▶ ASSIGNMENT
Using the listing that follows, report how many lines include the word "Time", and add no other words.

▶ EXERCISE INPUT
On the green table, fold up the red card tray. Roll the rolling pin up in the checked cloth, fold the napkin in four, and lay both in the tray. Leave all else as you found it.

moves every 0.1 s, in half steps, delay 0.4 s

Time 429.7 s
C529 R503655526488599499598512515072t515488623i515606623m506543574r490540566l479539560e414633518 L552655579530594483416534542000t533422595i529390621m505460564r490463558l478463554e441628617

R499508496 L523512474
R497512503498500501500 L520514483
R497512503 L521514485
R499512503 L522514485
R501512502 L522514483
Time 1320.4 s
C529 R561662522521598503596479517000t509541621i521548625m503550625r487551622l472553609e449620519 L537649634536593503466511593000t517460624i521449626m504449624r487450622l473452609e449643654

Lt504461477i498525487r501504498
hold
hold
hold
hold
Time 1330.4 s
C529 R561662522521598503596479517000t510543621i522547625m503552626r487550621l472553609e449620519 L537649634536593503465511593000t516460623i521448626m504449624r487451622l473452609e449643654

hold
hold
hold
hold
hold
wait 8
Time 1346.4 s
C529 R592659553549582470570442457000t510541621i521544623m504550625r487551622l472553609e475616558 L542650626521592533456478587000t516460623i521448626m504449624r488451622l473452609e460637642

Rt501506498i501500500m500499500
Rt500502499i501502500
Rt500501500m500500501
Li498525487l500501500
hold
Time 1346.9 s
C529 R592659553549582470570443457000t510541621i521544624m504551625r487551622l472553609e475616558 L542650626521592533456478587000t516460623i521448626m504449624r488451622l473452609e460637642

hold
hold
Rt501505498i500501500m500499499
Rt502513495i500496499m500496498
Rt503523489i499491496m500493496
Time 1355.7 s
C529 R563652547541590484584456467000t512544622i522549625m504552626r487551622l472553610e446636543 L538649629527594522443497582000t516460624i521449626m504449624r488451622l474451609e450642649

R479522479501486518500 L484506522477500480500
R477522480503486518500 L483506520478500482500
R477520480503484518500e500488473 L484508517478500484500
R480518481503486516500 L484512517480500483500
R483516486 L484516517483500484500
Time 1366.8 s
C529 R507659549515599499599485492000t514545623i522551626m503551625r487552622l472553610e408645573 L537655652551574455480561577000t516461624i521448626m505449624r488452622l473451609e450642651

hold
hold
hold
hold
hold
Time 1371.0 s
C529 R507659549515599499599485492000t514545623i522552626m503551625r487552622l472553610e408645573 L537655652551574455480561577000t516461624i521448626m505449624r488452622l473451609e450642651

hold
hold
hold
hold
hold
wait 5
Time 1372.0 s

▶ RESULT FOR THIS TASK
9